Lexikon | aus FALTER 39/10 vom 29.09.2010

Ein Empfehlungsschreiben einer Wiener Topgalerie gefällig? Die Künstlerin Minerva Cuevas macht es bei Martin Janda möglich, dass Ausstellungsbesucher ohne jeglichen Einsatz ihr hohes Arbeitsethos bestätigt bekommen. In der Gruppenschau "De frente al sol" setzt die Mexikanerin ihr Projekt "Mejor Vida Corp. (Besseres Leben Corp.)" fort, bei dem sie schon U-Bahn-Tickets, Studentenausweise. Diese Interventionen dürften auch die in Lateinamerika so ausgeprägte Einstellung "Man muss sich nur zu helfen wissen" persiflieren, die das Misstrauen gegenüber offiziellen Autoritäten ausdrückt.
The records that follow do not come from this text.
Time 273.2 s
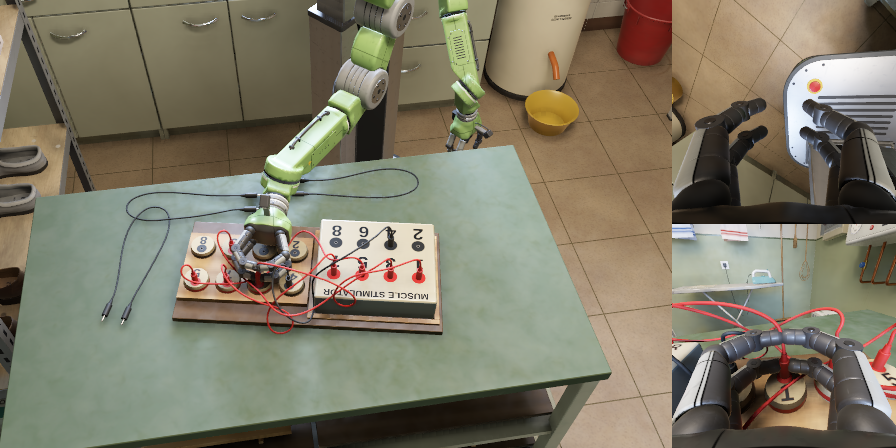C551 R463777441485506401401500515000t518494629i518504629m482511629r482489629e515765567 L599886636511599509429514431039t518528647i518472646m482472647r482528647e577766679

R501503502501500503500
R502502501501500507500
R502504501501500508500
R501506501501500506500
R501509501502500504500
Politische Anspielungen und Ansprüche ziehen sich durch die absolut sehenswerte Ausstellung, die der mexikanische Kurator Patrick Charpenel konzipiert hat. Der Titel der Schau stammt von einer Telenovela, dem in Südamerika so ungeheuer populären Format, das (Kolonial-)Geschichte und soziale Gegenwart in Schnulzen ummünzt. Ein Thema der gezeigten Arbeiten stellt die Urbanisierung dar: Das brasilianische Duo Detanico & Lain hat Piktogramme entwickelt, die die architektonische Formensprache von Oscar Niemeyer mit informellen Stadtelementen wie Zäunen und Strommasten konfrontiert; Jorge Méndez Blake lässt in seinen Zeichnungen berühmte Bauten aus Wien und Mexico City von Felsen überwachsen. Ein hintersinniges Spiel mit Symbolen treiben etwa Javier Téllez, der Skimasken à la Subcommandante Marcos über Wohnzimmerlampen stülpt, oder Wilfredo Prieto, der im Keller eine Pfütze aus Weihwasser angelegt hat. Tief in die korrupte politische Geschichte Kolumbiens dringt das Video von François Bucher vor, der den Ex-Präsidenten Ernesto Samper interviewt und dessen verlogene Abhängigkeit von den Drogenkartellen quasi reinszeniert. NS

Galerie Martin Janda, bis 30.10.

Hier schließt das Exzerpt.